Wednesday, January 27, 2016

Welbourne 1865

One workshop followed another on Saturday afternoon at Welbourne. Our second workshop was a parasol recovering tutorial led by Jenny D'Onofrio of The Needleworkers. Here are a few more pictures from Saturday afternoon at Welbourne.

I love all of the period details sitting about the house. Here a stereoviewer - used to see images in 3-D - sits by a stack of stereoview cards while period fashion magazines and poetry books sit scattered about.

Jenny operates her original sewing machine during the parasol workshop.

Notice the beautiful soutache braid on the sleeves of Jenny's Garibaldi bodice.

Lori helped me to dismantle some large tassels to remake into smaller tassels as we listened to Jenny's talk.

Jenny explains how to string the spokes of the parasol together to create the desired tension on the spokes and shape of the parasol before creating a pattern.

I couldn't miss out on capturing another image of Gaye's details. It's all in the details.

My mother, Nancy, poses outside in her red silk dress and newly retrimmed Marie Stewart bonnet.

Gaye poses in front of the house so that I can capture some images of the dress that she will wear for the evening - a velvet basque bodice and silk skirt made by Beth Miller Hall of Gettysburg.

Gaye wears an original gold hair comb with pearl accents in her hair and an original collar on her bodice.

A gold watch chain hangs about her neck attached to a pocket watch tucked into the waistband of her skirt. Often dresses had tiny pockets at the waist specifically to hold the pocket watch.

Sunday, January 24, 2016

Welbourne 1865

Once again I wore this black wool dress with fuchsia windowpane plaid to Welbourne. I had this fabric in my stash for over 10 years before I finally got around to making a dress from it! It was so nice to finally get this dress finished. I'm sure that my additional years of experience sewing helped to make this dress even prettier now than it would have been 10 years ago.

I chose to pipe the pointed bodice, armscye, and sleeve hems with fuchsia silk since I have seen a few originals that used contrasting piping. The front of the bodice fastens with hooks and eyes and has fuchsia silk fabric covered decorative buttons. I wore an original collar and original Etruscan style brooch and matching bracelets with reproduction Etruscan earrings. I made the fuchsia velvet pleated hair ribbon headdress to be worn with my wrapper but it also goes perfectly with this dress. I based it on original CDV images showing pleated hair ribbons with no net.

Outdoors I accessorized with a silk bonnet that I made and an original Chantilly lace and bone parasol. The nice thing about this event is that originals can be used delicately. If I were at a huge outdoor reenactment I would never wear this many originals for fear that they might get lost or damaged.
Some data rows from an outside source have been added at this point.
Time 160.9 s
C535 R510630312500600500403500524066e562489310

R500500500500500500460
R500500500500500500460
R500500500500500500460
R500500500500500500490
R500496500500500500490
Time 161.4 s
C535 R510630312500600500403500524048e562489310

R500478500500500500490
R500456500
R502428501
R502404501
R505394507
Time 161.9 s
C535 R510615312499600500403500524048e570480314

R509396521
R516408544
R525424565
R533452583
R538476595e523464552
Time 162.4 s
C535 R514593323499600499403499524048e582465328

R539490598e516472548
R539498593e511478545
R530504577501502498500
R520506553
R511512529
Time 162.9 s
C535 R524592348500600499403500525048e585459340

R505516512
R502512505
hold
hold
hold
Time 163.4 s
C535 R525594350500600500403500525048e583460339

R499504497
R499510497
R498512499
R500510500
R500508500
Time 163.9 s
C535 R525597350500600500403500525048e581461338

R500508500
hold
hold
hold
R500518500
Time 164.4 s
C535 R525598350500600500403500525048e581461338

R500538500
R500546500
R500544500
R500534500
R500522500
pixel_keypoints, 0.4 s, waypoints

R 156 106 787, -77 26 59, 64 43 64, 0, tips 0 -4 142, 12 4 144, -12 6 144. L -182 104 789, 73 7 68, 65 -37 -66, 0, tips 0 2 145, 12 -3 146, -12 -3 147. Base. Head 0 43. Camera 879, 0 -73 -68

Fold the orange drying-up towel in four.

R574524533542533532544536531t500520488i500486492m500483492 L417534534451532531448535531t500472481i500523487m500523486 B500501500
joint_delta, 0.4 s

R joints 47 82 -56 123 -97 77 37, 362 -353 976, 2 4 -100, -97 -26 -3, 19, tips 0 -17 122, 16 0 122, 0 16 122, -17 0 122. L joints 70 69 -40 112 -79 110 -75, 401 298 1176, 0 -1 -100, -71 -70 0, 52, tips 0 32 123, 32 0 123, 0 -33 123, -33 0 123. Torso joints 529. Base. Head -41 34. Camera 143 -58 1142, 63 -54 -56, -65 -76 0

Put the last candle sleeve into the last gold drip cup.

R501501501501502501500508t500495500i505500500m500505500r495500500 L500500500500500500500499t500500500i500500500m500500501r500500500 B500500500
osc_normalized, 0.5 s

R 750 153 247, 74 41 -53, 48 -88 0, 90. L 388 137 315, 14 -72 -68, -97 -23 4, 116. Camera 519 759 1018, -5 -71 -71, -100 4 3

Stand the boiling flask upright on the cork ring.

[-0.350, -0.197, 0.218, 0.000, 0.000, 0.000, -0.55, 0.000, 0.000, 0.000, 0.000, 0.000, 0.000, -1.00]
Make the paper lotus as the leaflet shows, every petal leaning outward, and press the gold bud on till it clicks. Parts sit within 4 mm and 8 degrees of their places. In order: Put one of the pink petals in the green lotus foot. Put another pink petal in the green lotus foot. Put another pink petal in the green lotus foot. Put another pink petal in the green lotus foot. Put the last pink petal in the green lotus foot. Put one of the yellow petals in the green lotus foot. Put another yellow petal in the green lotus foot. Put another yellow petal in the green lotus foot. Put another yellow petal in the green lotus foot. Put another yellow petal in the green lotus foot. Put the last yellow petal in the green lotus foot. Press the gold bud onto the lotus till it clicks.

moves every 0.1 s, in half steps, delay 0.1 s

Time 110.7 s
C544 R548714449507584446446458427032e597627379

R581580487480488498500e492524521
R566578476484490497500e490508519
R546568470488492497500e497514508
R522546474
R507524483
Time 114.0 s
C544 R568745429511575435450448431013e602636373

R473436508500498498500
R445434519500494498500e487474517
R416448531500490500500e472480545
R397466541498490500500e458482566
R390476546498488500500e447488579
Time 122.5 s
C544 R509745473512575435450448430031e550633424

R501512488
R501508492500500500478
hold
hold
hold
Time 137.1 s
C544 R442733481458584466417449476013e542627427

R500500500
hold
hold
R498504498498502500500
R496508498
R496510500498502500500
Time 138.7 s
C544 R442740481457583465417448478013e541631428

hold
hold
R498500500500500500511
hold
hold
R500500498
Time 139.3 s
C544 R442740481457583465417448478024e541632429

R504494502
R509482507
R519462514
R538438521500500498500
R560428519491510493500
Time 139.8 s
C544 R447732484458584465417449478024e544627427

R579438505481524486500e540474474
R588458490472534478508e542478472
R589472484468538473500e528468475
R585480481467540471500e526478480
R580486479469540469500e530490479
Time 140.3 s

I always wear my 108" Cage Crinoline with slightly elliptical shape but it's so hard to control how it looks under dresses because it has everything to do with the weight of the dress skirts. In the picture above the cage shape appears so small to me, but other times when worn under a silk skirt it's the perfect size. I always wear two heavily starched cotton petticoats over the cage crinoline. Perhaps I need a larger cage for under wool dresses to accommodate their weight? I plan to make two new cage crinolines in size 110" and 120" in the future so I can experiment more with size and shape.

Friday, January 22, 2016

Welbourne 1865

After breakfast on Saturday morning at Welbourne Plantation we mingled on the back porch awaiting our turns to have our tintype portrait made by the talented Mr. Jim Pfeiffer, Traveling Tintypist.

Lori wore a beautiful new wool dress with asymmetrical bodice that made herself.

After some tintypes were made Carol (in royal blue) hosted a sewing workshop in my mother's bedroom. Since the bedroom was so large and had more than enough tables and chairs we were happy to play hostesses to the workshop. Carol did a fantastic job of teaching us how to make sewing boxes.

Carol helps Andrea to get started on her box.

Gaye always has beautiful details - she wears an original Broderie Anglaise collar and her lovely hairnet was made by Beverly Lister.

Gaye's sewing basket even has her character's name tied to it - Harriet.

The double pointed bodice and knife pleated sleeve trim on my mother's dress was based off of an original. Her dress is made of silk. She wore an original micro mosaic brooch and original gold bracelets with the dress. She also accessorized it with an original black Chantilly lace shawl.

Another lovely hairnet made by our friend Beverly Lister.